Elena F. Guiral
January, legumes time. Anyway, every month of the year. Legumes are a essential ingredient of Spain culinary heritage, due to their high content in proteins and carbs and to their affordability.
Legumes were associated in my country during a long time with fat, high cholesterol and unhealthy meals due to their traditional association with pork ingredients as tocino, chorizo and morcilla. Luckily this myth is down nowadays and bean, garbanzo beans and lentils are recovering their role in our cooking dishes again as a realy vesatile ingredient that will fuel you for hours.
I´m happy to see that legumes are more common nowadays into the American diet too although I see them most of the time in Hummus and Lentil Soup.
Luckily a few months ago I found through Twitter PNW Farmers Co-op Specialty Foods, a cooperative based in Spokane that sells Eastern Washington and North Idaho production. Legumes are winter crops, resistant to ice and drought, so they are perfect to that area agricultural idiosyncrasy
I´ve always thought that the best way to be respectful with Mother Nature is to eat less meat, more veggies and local production. PNW Farmers Co-op mission fits perfectly with my idea, as Kim and me have discussed many times.
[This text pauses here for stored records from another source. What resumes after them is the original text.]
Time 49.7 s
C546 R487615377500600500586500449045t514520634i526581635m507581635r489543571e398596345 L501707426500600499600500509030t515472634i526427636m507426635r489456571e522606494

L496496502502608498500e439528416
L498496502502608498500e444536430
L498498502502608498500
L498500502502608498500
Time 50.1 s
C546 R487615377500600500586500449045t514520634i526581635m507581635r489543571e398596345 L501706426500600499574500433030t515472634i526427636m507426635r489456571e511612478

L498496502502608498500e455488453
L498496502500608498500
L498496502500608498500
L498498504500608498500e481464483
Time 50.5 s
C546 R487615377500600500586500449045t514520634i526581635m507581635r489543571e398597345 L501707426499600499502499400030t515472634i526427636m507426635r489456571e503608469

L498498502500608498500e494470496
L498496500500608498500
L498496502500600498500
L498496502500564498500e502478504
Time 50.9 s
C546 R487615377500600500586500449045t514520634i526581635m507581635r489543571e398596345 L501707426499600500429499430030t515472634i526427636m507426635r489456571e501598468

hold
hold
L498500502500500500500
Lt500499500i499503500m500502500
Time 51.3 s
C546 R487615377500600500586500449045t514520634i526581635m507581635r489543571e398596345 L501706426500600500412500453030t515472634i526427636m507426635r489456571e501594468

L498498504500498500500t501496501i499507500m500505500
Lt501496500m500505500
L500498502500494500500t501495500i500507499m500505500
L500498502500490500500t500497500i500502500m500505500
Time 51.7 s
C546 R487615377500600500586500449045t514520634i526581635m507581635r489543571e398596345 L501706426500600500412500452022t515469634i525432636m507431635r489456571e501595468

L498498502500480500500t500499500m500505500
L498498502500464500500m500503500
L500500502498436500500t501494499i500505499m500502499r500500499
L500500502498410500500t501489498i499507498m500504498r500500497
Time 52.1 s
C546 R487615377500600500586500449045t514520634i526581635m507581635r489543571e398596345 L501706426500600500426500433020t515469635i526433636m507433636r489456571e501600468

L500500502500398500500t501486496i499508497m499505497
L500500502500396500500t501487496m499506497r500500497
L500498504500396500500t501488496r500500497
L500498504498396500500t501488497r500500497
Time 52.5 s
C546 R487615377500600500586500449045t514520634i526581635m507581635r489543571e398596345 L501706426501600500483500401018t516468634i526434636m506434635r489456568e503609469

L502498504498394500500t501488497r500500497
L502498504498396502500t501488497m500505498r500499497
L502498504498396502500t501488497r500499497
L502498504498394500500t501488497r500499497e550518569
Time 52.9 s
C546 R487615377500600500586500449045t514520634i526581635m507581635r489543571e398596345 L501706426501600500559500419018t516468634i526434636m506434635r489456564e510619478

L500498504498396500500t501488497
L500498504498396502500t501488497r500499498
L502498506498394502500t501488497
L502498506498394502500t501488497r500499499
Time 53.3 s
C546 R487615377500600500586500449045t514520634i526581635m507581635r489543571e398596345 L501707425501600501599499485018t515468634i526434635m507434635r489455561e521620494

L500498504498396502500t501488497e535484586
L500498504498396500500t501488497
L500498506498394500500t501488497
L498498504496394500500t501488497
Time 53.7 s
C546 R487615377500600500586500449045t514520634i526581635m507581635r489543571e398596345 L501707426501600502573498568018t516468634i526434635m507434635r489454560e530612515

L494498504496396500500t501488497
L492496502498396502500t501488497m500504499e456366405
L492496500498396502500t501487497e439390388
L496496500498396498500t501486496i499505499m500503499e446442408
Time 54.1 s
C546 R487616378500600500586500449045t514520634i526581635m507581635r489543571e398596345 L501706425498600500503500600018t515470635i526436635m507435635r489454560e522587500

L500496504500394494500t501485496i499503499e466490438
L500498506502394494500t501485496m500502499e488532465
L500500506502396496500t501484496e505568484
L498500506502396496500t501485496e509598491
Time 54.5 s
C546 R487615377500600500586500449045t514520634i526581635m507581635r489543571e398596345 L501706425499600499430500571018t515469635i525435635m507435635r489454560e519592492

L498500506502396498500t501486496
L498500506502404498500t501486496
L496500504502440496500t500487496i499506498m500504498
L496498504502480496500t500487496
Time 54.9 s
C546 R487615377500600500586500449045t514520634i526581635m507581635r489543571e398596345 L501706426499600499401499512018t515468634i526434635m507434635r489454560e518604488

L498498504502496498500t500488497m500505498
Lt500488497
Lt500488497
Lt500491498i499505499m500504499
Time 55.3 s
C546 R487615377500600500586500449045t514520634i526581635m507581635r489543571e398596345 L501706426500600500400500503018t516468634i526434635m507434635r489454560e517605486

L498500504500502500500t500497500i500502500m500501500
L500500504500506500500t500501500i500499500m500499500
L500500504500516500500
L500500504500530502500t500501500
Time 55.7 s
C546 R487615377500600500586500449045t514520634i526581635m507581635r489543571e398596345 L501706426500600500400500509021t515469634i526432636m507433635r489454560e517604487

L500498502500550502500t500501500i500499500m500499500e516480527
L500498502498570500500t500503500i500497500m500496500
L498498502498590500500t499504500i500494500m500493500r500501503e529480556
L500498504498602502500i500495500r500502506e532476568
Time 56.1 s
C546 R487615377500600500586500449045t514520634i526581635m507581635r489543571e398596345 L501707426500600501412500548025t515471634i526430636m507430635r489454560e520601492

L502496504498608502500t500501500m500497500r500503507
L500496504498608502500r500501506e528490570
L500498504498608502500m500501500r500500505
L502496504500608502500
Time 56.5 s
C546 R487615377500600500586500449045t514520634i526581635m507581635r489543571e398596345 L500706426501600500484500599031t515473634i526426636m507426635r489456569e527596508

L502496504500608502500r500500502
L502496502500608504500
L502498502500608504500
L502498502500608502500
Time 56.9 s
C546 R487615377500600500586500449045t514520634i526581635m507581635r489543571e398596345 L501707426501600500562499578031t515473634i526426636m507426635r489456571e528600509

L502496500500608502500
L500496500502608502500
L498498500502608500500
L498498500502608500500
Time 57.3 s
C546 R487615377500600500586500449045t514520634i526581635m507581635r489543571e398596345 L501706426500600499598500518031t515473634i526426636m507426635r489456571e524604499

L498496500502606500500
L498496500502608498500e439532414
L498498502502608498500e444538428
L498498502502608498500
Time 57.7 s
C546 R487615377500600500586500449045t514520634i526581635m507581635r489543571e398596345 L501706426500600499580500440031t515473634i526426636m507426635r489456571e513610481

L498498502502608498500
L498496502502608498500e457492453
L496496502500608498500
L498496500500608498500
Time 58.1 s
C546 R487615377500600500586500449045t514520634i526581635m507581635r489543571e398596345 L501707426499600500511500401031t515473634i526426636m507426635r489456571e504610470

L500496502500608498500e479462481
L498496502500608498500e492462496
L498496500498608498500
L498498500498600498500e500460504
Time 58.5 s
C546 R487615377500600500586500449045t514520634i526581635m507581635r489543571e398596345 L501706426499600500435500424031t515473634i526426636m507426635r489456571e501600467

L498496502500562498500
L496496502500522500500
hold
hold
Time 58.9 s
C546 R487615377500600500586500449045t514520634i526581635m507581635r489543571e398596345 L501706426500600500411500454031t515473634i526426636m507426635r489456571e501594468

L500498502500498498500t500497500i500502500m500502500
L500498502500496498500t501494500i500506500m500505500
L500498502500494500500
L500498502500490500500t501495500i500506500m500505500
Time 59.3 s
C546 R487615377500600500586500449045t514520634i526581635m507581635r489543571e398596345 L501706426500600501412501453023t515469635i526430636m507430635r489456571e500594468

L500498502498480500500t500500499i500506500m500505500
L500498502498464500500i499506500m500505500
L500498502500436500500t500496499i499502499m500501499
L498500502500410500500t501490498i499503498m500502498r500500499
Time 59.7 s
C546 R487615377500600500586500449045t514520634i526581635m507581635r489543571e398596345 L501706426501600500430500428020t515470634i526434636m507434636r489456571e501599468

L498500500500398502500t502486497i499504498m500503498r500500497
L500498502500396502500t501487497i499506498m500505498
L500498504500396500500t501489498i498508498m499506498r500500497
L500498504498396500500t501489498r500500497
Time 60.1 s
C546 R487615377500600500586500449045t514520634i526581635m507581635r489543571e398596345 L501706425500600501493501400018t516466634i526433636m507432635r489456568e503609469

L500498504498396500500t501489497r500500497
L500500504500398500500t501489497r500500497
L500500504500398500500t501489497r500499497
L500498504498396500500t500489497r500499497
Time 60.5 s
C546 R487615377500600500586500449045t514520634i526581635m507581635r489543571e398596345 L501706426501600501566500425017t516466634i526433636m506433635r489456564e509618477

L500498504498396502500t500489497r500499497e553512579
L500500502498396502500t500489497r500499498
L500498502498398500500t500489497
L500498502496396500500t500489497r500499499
So I´m proud to share with you our particular collaboration with this cooperative. They will provide me ingredients to play in my kitchen and I will provide them new recipes most of them from our traditional Spanish heritage. And both of us will show you that preparing new dishes from dry legumes is easy, fun and healthy.
Ironically, many of the products that PNW Farmers Co-op has sent are new to me, like caviar lentils, so It´s going to be a trip full of discoveries for everybody. Do you want to join me?